Figure 19.8 shows the results as boxplots, each based on 500 estimates. For \(n=25\) and \(100\), cLH sampling performs best in terms of RMSE and MEC, whereas for \(n=50\) CSC sampling performs best. For \(n=25\) and \(50\), the boxplots of cLH and SI show quite a few outliers with large values of RMSE, resulting in small values of MEC. For CSC, these map quality indices are more stable. Remarkably, for \(n=100\) SI sampling performs about equally to CSC and cLH sampling.
In Figure 19.9 the RMSE is plotted against the minimised criterion (O1 + O3) for the cLH and the SI samples. For all three sample sizes, there is a weak positive correlation of the minimisation criterion and the RMSE: for \(n=25\), 50, and 100 this correlation is 0.369, 0.290, and 0.140, respectively. On average, cLH performs slightly better than SI for \(n=25\) (Table 19.1). The gain in accuracy decreases with the sample size. For \(n=100\), the two designs perform about equally. Especially for \(n=25\) and 50, the distribution of RMSE with SI has a long right tail. For these small sample sizes, the risk of selecting an SI sample leading to a poor map with large RMSE is much larger than with cLH sampling.
Sample size | cLH | SI |
---|---|---|
25 | 47.64 | 50.58 |
50 | 41.81 | 43.16 |
100 | 38.45 | 38.83 |
These results are somewhat different from the results of Wadoux, Brus, and Heuvelink (2019) and Ma et al. (2020). In these case studies, cLH sampling appeared to be an inefficient design for selecting a calibration sample that is subsequently used for mapping. Wadoux, Brus, and Heuvelink (2019) compared cLH, CSC, spatial coverage sampling (Section 17.2), and SI for mapping soil organic carbon in France with a RF model. The latter two sampling designs do not exploit the covariates in selecting the calibration units. Sample sizes were 100, 200, 500, and 1,000. cLH performed worse (larger RMSE) than CSC and not significantly better than SI for all sample sizes.

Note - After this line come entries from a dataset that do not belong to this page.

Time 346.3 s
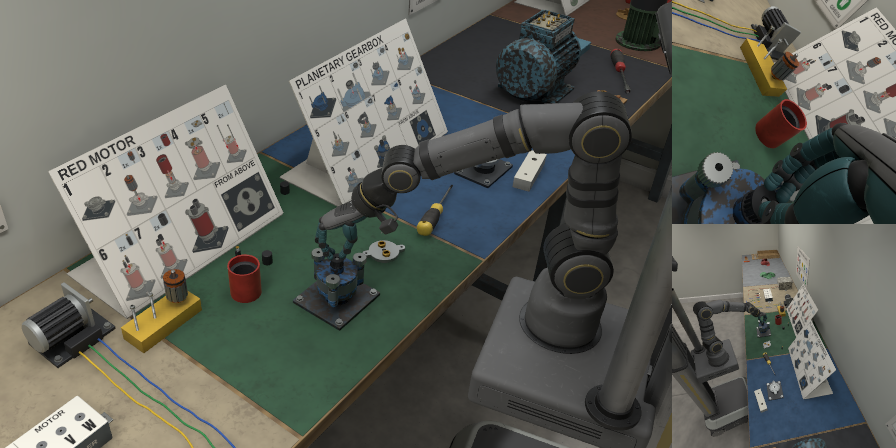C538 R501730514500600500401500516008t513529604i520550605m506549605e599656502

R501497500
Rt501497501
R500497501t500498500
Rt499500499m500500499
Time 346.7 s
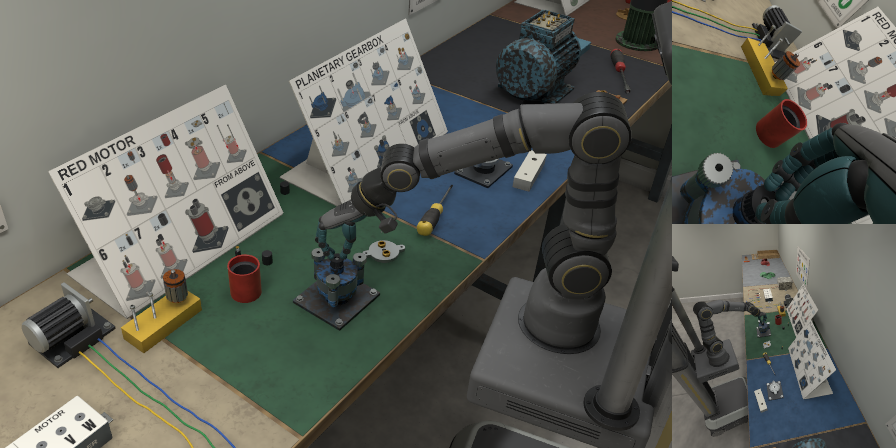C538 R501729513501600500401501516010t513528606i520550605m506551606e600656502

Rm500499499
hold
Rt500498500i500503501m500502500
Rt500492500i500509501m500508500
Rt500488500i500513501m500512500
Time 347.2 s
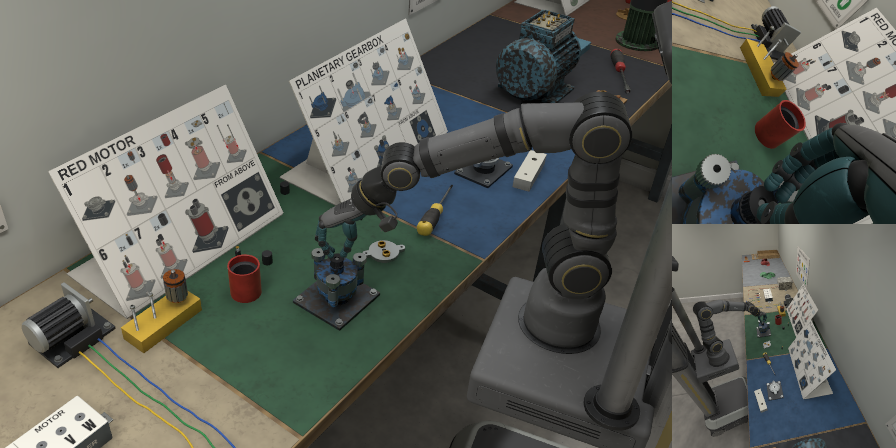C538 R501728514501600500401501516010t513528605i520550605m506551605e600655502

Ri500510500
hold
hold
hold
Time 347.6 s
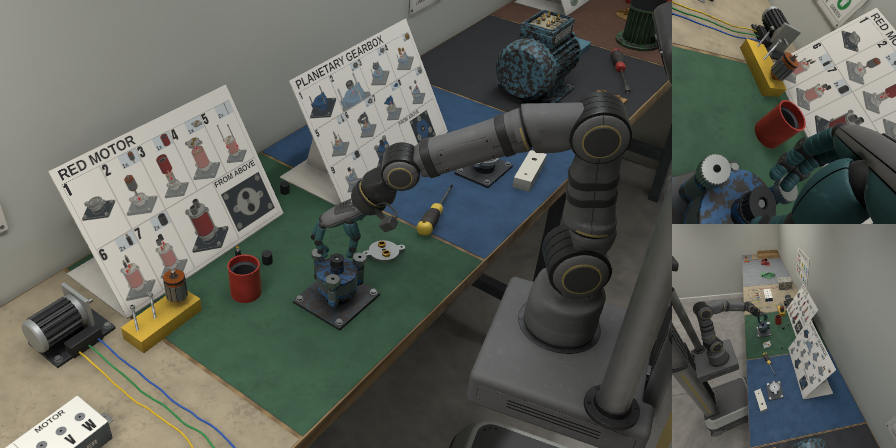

Ma et al. (2020) compared cLH, CSC, and SI for mapping soil classes by various models, among which a RF model, in a study area in Germany. Sample sizes were 20, 30, 40, 50, 75, and 100 points. They found no relation between the minimisation criterion of cLH and the overall accuracy of the map with predicted soil classes. Models calibrated on CSC samples performed better on average, i.e., on average the overall accuracy of the maps obtained by calibrating the models on these CSC samples was higher. cLH was hardly better than SI.